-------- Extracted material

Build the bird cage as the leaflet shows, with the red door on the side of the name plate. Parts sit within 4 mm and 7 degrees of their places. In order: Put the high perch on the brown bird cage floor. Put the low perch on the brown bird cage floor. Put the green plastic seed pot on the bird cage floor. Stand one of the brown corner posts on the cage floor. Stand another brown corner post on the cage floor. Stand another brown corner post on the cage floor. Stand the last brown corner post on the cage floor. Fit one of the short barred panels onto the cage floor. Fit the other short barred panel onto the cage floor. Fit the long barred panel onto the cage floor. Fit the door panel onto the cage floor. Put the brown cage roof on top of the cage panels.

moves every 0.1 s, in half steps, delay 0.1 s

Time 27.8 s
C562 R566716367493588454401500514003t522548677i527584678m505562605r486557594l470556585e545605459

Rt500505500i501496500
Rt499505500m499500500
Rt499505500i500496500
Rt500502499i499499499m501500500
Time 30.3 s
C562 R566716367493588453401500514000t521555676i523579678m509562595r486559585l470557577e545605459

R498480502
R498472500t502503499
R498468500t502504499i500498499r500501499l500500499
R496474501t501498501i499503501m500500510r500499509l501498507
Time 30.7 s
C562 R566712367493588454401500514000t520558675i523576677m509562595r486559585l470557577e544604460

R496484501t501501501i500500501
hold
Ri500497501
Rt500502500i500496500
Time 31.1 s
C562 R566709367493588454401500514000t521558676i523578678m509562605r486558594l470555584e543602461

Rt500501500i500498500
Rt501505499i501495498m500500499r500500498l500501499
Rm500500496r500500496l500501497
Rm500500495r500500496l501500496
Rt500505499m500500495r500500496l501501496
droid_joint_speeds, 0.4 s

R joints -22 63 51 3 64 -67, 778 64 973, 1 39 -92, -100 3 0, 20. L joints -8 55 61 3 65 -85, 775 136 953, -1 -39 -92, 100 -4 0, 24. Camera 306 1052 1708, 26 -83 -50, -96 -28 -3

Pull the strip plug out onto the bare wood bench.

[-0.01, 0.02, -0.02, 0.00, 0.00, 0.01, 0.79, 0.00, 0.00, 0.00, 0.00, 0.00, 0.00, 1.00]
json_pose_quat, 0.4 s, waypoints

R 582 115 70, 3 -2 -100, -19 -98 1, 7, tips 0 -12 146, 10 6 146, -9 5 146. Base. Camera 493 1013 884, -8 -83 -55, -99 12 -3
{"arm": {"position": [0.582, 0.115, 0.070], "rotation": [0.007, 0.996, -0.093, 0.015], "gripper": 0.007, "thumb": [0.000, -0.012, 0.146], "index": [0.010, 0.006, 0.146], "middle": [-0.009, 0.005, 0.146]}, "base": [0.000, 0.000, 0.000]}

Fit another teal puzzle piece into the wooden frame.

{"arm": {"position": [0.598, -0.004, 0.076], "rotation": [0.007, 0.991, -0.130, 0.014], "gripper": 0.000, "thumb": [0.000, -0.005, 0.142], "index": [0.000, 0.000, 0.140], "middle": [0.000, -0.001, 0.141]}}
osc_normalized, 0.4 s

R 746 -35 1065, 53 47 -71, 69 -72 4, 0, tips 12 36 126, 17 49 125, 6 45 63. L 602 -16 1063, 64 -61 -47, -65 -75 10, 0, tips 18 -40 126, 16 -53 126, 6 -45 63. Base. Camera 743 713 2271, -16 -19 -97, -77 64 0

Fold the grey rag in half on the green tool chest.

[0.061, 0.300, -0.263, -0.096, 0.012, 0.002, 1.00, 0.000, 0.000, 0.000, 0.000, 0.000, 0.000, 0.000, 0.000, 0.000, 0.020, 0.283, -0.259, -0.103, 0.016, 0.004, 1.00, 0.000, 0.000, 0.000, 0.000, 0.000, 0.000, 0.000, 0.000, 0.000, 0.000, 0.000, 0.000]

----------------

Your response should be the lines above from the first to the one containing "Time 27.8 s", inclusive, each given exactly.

Build the bird cage as the leaflet shows, with the red door on the side of the name plate. Parts sit within 4 mm and 7 degrees of their places. In order: Put the high perch on the brown bird cage floor. Put the low perch on the brown bird cage floor. Put the green plastic seed pot on the bird cage floor. Stand one of the brown corner posts on the cage floor. Stand another brown corner post on the cage floor. Stand another brown corner post on the cage floor. Stand the last brown corner post on the cage floor. Fit one of the short barred panels onto the cage floor. Fit the other short barred panel onto the cage floor. Fit the long barred panel onto the cage floor. Fit the door panel onto the cage floor. Put the brown cage roof on top of the cage panels.

moves every 0.1 s, in half steps, delay 0.1 s

Time 27.8 s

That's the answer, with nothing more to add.